Temida y reverenciada por igual, Parsons disponía de una tupida red de informantes, infiltrados en las estructuras de los grandes estudios y diseminados por los tugurios más frecuentados de la época, que le permitía aventurar primicias cuyo eco podía hacer tambalear los cimientos de oropel de la fábrica de sueños. Una de las especialidades más apreciadas de esta comentarista vitriólica consistía en anticipar divorcios, infidelidades y demás arrechuchos de la vida conyugal de las estrellas de Hollywood, materia de incesante novedad que hacía relamerse de gozo a sus lectores. En cierta ocasión, Louella Parsons recibió de uno de sus informantes un chivatazo suculento: Elizabeth Taylor, que por entonces aún no había estrenado su feroz carrera de nomadismo sentimental, estaba a punto de separarse.
Liz Taylor (1932-2011), en Cleopatra (1963), de Joseph L. Mankiewicz.
El soplo, que le llegó por escrito, debía de estar redactado con una letra algo embarullada, o quizá la presbicia empezaba a causar estragos en esta submarinista de alcantarillas, porque a la mañana siguiente apareció en la prensa que Robert Taylor se disponía a romper su matrimonio.
Robert Taylor y Barbara Stanwyck: estuvieron casados entre 1939 y 1951.

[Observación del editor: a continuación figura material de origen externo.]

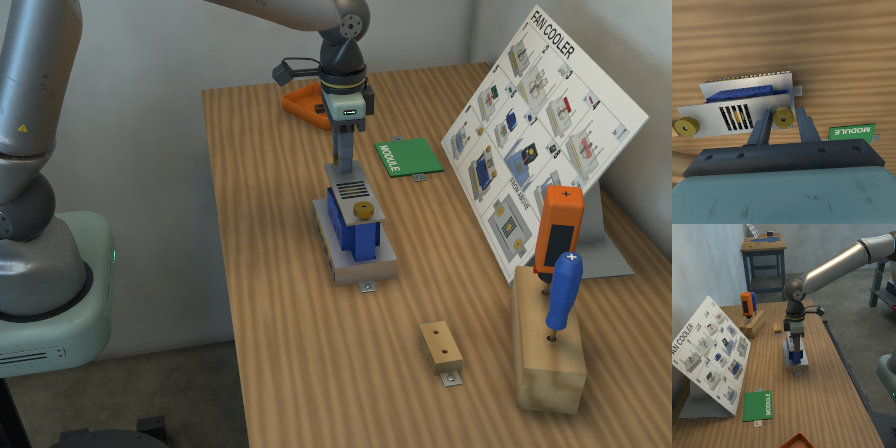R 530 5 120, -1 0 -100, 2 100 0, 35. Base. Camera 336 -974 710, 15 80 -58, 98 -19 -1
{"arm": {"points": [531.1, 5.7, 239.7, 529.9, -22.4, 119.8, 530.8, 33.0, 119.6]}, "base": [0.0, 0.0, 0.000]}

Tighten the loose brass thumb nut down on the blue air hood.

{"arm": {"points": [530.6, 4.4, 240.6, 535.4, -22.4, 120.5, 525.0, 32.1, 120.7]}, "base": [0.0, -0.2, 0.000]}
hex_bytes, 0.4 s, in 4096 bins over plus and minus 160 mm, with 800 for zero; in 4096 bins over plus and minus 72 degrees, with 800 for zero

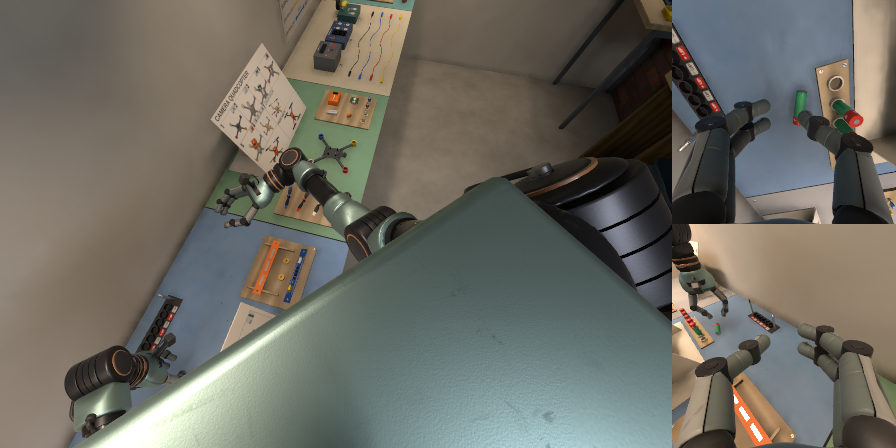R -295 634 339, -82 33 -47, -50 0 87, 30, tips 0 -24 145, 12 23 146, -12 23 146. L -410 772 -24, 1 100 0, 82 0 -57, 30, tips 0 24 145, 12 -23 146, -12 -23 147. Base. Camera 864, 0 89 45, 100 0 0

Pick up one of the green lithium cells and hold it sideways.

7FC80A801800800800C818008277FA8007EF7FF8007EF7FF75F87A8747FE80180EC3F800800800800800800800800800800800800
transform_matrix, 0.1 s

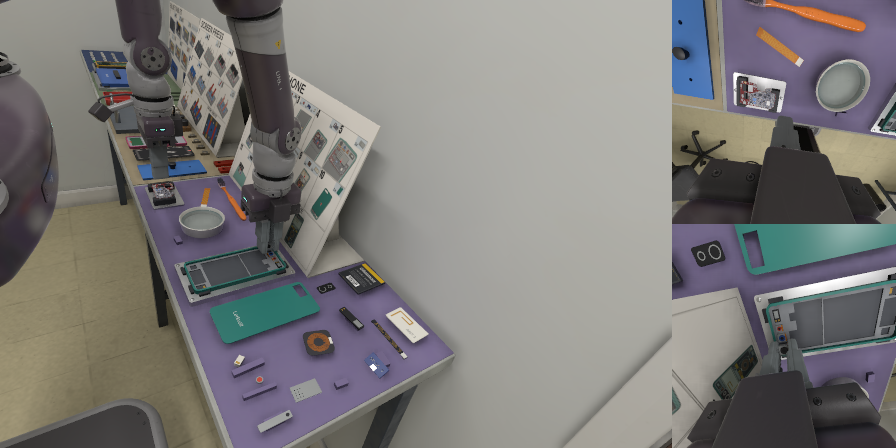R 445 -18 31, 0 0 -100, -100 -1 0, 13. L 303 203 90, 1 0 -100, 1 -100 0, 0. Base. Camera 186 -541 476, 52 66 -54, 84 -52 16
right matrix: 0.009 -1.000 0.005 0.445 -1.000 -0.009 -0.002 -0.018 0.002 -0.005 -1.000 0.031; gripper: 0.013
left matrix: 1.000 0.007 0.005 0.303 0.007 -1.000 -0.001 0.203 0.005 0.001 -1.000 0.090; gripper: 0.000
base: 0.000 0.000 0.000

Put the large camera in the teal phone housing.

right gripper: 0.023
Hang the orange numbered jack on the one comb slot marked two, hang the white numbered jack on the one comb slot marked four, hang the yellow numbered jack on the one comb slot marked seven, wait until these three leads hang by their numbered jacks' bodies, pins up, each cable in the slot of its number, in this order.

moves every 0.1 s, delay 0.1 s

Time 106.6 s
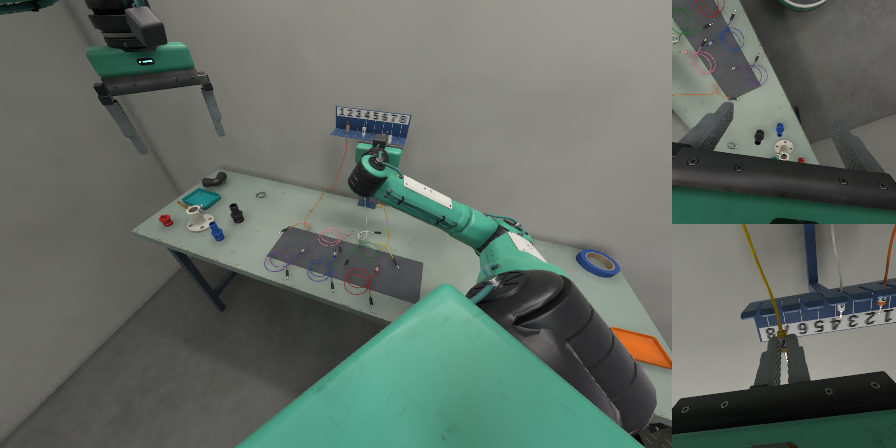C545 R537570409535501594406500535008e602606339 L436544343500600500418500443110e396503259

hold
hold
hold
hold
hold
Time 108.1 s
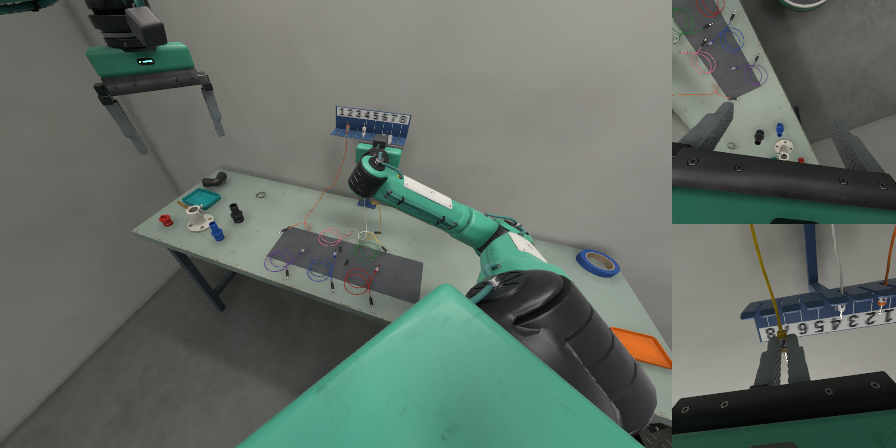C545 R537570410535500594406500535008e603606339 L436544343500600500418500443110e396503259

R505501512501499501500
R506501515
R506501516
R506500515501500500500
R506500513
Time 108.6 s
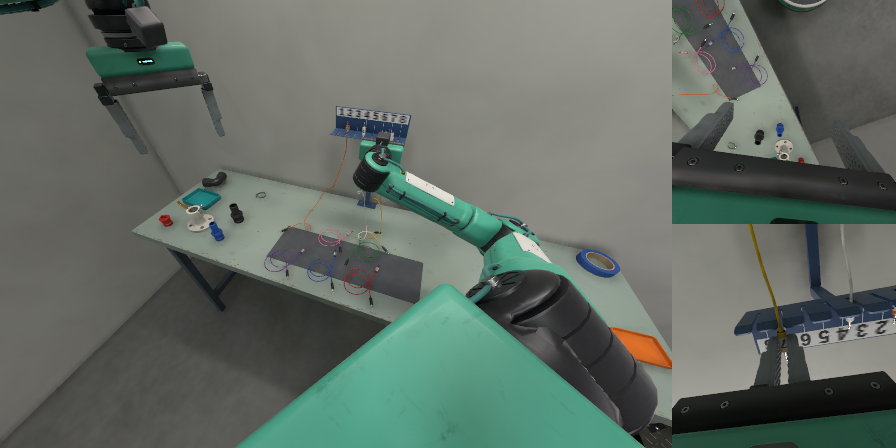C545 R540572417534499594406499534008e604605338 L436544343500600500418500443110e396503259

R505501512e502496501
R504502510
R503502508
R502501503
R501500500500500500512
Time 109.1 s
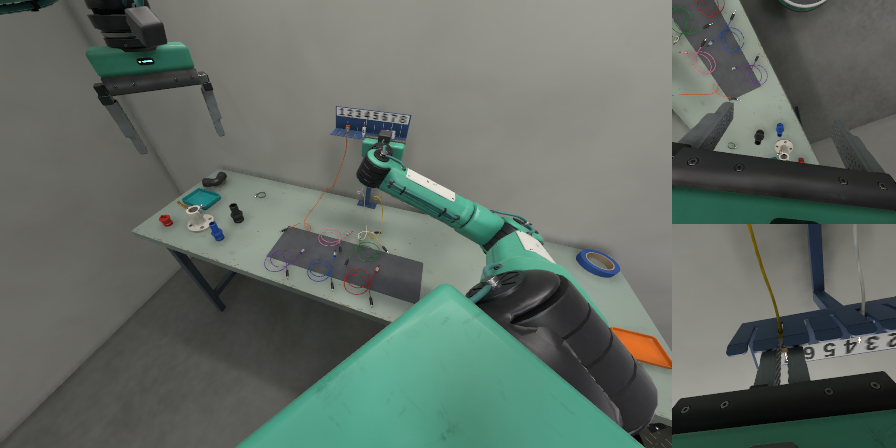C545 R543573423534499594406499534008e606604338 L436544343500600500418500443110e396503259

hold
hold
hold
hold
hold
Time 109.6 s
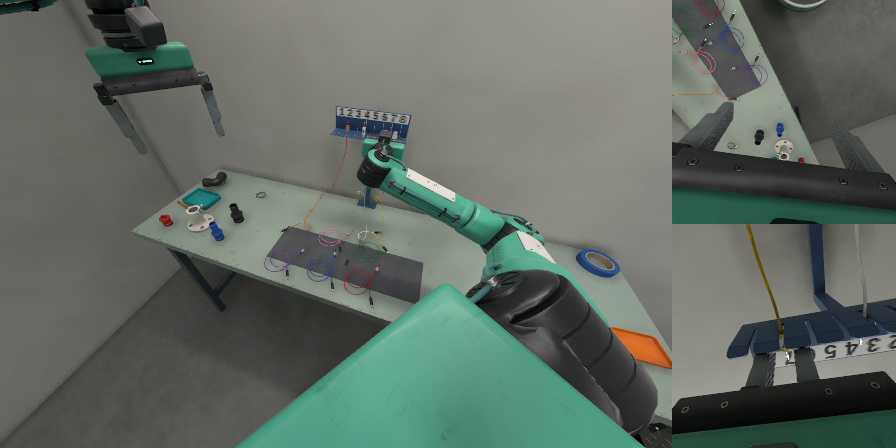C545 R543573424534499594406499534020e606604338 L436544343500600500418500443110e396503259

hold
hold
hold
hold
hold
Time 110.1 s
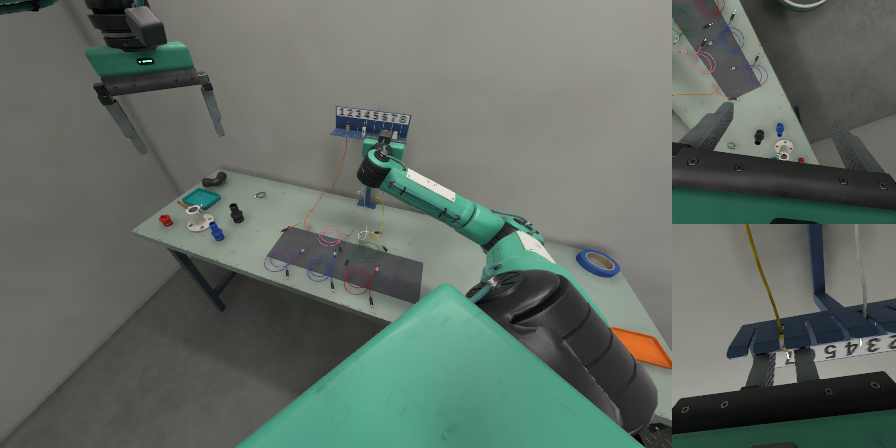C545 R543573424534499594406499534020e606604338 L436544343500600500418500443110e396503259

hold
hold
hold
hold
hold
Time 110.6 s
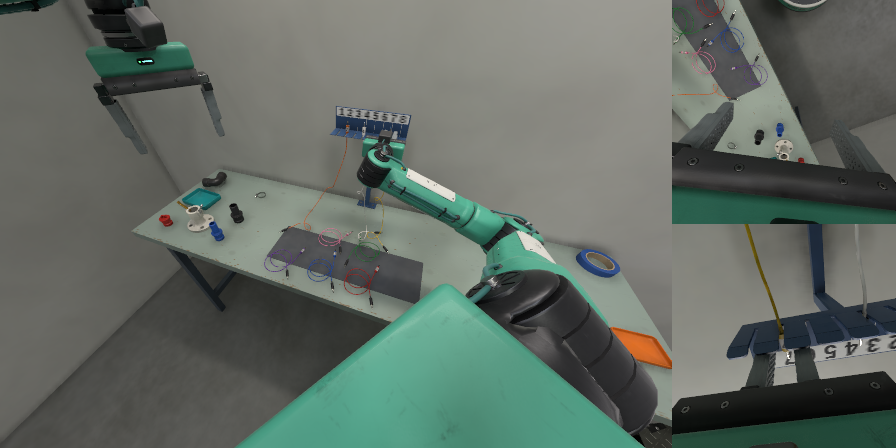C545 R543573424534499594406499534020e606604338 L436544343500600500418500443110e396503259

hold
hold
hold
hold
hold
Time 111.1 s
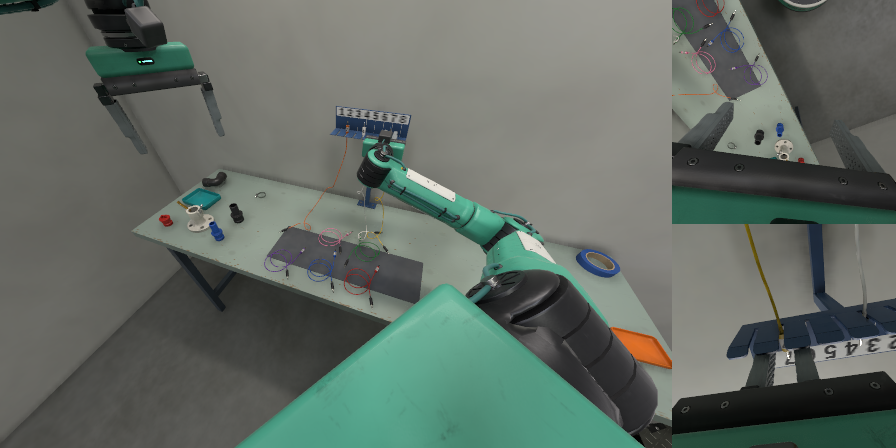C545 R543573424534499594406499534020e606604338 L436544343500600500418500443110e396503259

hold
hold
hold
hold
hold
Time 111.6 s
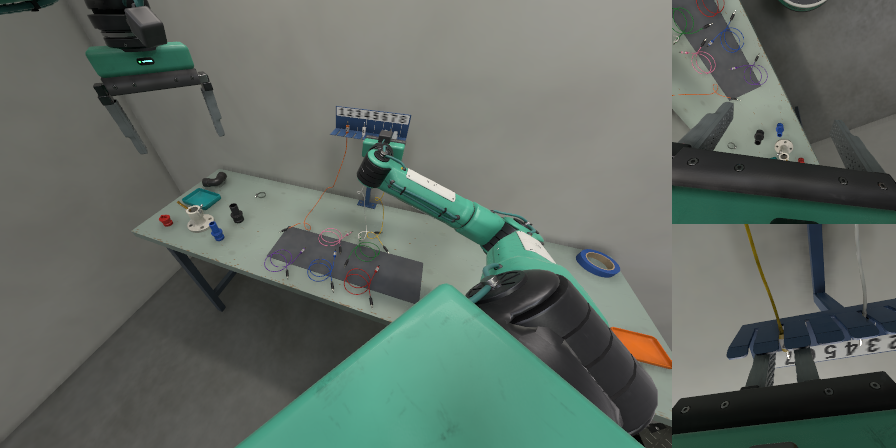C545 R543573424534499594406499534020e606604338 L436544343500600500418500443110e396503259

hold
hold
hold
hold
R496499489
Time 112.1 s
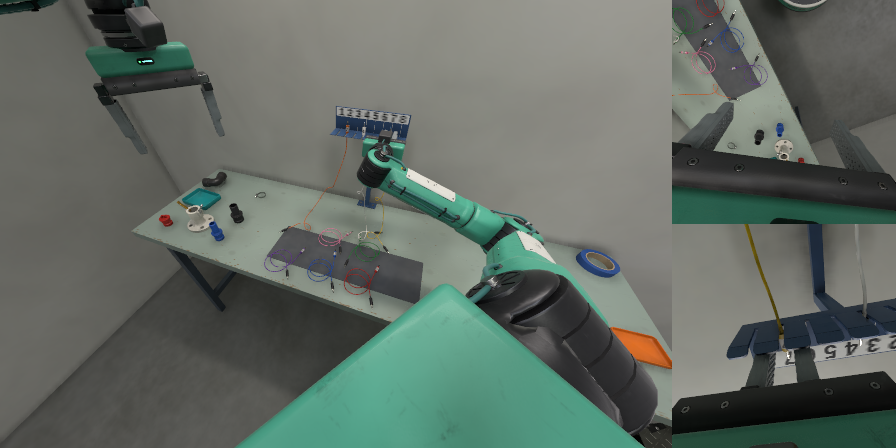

El damnificado, un veterano actor que se había contado entre los galanes favoritos del público y que para entonces empezaba a saborear las hieles de la decadencia, se desayunó estupefacto con la noticia. Tanta fue la impresión que le causó que se desvaneció; y recuperado del síncope telefoneó a Louella Parsons, que siempre le había dispensado muestras de deferencia y hasta de predilección: «¿Quién te ha contado semejante patraña, Louella? –la reconvino–. Mi matrimonio marcha viento en popa. Nunca había sido más feliz con mi esposa». A Louella Parsons le sorprendió que uno de sus soplones se hubiese atrevido a intoxicarla; se preciaba de manejar información fidedigna e infalible. Entonces, al revisar la nota del chivatazo, reparó en su error; pero de inmediato llegó a un arreglo con el veterano Robert Taylor: «Tú sabes mejor que nadie, Bob, los muchos favores que me debes –le dijo–. He ocultado tus devaneos, he silenciado tus farras, he contribuido a ennoblecer tu imagen, ocultando todos tus adulterios. Ahora te pido que me correspondas. Si reconozco mi error, mi prestigio se reducirá a escombros. Te propongo un arreglo». El arreglo que Robert Taylor se avino a aceptar consistía en lo siguiente: de común acuerdo con su esposa, el actor fingiría una ruptura y se marcharía a vivir durante una semana a un hotel, mostrando ostentosamente a los ojos de Hollywood que la Parsons había acertado, una vez más, su pronóstico; una vez transcurrida esa semana, Taylor anunciaría a la prensa que el malentendido con su esposa había sido reparado y que ambos volverían a ser una pareja dichosa y blindada contra las desavenencias.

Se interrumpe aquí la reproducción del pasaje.